An die Seite des etwas spießigen Nils stellt Autorin Marie Hermanson das, was man in den 20er Jahren einen Flapper nannte: die junge, forsche Ellen Grönblad, die sich eigentlich von Nils getrennt hatte, aber nun für ihn undercover im Umfeld des Mörders ermittelt – und sich dabei natürlich früher oder später in Lebensgefahr befindet.

Sápmi/Nord-Schweden

Rentiere sind für die Samen Lebensgrundlage, das Leben vieler Familie richtet sich nach den Vierbeinern. Elsa ist ein kleines Mädchen, als sie erleben muss, wie ein Mann ihr Rentier tötet – und droht, ihr und ihrer Familie etwas anzutun, sollte sie seinen Namen nennen. Dieses Trauma begleitet sie, bis sie als junge Frau gelernt hat, sich zur Wehr zu setzen.

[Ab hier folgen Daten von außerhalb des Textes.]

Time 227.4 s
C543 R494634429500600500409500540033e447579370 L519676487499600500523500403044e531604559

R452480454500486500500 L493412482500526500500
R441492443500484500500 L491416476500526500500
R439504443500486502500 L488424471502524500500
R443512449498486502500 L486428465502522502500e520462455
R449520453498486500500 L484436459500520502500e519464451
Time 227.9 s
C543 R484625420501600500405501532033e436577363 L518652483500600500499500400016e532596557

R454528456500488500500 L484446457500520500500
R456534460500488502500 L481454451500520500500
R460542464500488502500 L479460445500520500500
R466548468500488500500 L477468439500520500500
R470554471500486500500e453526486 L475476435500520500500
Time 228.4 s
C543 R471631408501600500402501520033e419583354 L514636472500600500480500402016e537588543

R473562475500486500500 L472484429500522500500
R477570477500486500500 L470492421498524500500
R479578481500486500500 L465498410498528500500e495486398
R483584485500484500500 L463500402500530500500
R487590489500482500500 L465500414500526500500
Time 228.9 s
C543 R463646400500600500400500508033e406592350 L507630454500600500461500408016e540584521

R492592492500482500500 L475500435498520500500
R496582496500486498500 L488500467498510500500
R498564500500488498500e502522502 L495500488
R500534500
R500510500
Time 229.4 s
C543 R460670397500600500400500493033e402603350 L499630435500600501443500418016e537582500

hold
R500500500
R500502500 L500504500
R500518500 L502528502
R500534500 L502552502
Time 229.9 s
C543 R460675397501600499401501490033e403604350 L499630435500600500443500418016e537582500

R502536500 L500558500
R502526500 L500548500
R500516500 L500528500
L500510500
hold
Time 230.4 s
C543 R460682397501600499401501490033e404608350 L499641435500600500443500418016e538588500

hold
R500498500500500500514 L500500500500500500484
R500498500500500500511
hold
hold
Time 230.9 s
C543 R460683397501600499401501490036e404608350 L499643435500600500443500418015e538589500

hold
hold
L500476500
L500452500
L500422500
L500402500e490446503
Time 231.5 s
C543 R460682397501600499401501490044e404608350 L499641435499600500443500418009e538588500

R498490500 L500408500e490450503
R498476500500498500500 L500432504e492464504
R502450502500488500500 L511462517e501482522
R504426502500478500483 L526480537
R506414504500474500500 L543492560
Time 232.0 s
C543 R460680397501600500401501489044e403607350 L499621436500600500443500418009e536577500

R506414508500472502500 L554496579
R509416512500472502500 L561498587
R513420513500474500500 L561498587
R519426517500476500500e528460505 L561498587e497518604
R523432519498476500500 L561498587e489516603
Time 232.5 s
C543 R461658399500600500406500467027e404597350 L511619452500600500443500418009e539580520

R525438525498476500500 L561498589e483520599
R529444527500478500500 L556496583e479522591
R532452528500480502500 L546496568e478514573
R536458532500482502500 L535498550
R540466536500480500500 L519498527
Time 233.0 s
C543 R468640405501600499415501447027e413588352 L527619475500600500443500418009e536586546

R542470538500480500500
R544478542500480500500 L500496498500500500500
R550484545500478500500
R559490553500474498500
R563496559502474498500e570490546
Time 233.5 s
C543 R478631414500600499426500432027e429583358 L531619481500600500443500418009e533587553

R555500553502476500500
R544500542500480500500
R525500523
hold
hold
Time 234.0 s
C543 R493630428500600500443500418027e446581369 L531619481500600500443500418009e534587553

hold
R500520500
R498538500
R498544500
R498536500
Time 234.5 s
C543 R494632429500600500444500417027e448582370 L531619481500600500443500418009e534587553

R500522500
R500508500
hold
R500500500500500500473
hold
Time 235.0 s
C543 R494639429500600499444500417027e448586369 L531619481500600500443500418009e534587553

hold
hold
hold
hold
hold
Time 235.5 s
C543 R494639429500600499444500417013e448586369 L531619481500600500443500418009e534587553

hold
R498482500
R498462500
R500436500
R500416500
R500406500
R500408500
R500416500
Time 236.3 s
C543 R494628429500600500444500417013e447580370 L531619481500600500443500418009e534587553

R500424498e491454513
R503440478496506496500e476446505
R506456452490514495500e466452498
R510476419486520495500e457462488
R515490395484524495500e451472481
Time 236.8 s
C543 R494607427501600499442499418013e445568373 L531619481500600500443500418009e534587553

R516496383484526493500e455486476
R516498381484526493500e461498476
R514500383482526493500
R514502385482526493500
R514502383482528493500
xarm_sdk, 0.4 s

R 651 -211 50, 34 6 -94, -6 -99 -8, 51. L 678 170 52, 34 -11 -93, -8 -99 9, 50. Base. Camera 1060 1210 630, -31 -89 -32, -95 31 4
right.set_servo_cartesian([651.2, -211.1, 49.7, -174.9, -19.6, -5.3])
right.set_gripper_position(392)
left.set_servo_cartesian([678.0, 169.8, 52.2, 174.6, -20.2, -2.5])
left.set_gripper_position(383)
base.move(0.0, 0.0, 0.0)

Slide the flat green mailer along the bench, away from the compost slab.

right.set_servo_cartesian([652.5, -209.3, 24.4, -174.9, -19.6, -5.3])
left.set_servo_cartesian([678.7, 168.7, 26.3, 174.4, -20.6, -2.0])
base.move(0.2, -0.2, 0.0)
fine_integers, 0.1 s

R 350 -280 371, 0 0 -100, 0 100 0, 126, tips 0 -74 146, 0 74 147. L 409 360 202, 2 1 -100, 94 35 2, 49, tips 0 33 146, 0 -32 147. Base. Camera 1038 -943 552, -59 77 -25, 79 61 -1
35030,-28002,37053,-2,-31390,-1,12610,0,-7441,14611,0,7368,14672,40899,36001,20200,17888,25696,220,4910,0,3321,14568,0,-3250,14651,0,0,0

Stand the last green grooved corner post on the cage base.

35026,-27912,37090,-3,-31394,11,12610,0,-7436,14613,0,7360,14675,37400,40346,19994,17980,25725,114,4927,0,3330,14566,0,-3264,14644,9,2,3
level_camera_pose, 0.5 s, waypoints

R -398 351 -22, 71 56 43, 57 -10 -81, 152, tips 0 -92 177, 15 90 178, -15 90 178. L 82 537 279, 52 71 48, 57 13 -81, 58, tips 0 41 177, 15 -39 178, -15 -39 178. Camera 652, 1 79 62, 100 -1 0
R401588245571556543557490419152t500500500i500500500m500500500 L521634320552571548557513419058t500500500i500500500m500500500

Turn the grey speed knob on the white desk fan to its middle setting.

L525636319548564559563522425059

Du gehörst mir nicht, Du bist Deine eigene Herrin. Du wirst mir nur ausgeliehen.
Satz der Samen zu ihren Rentieren.

Ann-Helén Laestadius ist gebürtige Sami und hat bislang Bücher für Kinder und Jugendliche geschrieben. „Das Leuchten der Rentiere“ ist gleichermaßen Coming-of-Age-Roman und Schilderung einer Kultur, die über Jahrzehnte von der schwedischen Mehrheitsgesellschaft brutal unterdrückt wurde und immer noch mit Vorurteilen, Benachteiligung und Repressalien zu kämpfen hat. Darauf deutet auch der nicht so Pilcher-hafte Originaltitel hin: Als „Stöld“, Diebstahl, wird das Verbrechen betrachtet, wenn jemand ein fremdes Rentier tötet. Für die Samen hingegen ist es Mord.

Helsinki/Finnland

In einer sehr nahen Zukunft siedelt Tuomas Oskaris „Tage voller Zorn“ (Lübbe, 576 S., 24 Euro) an: Die konservative finnische Regierung unter der Leitung des jungen, von grauen Eminenzen gelenkten Leo Koski hat in der Folge einer existenziellen Wirtschaftskrise mehr oder minder alle Sozialleistungen gestrichen, sogar die Mittelklasse stürzt nun ins Bodenlose. Gleichzeitig entsteht die „Linke Bewegung“, abgeführt von der charismatischen Emma Erola, die Gerechtigkeit für alle Klassen verspricht. Ihr Rezept: ein auf künstlicher Intelligenz basierendes Wirtschaftssystem, in dem nicht dieselben Fehler wie in der Sowjetunion oder im Ostblock gemacht werden sollen.

Wer hätte noch vor einem Jahr gedacht, dass Demonstranten jemals eine Barrikade an Helsinkis wichtigster Einfallstraße errichten werden?
Zitat aus „Tage voller Zorn“.

Doch auch Erola agiert nicht autark, und die Kräfte, die hinter ihr stehen, könnten das Land in eine noch tiefere Krise stürzen. Oskari lässt die auf gut 48 Stunden komprimierte Kernhandlung immer wieder Haken schlagen und treibt sie mit überraschenden Wendungen auf einen schonungslosen Showdown zu. Brillant.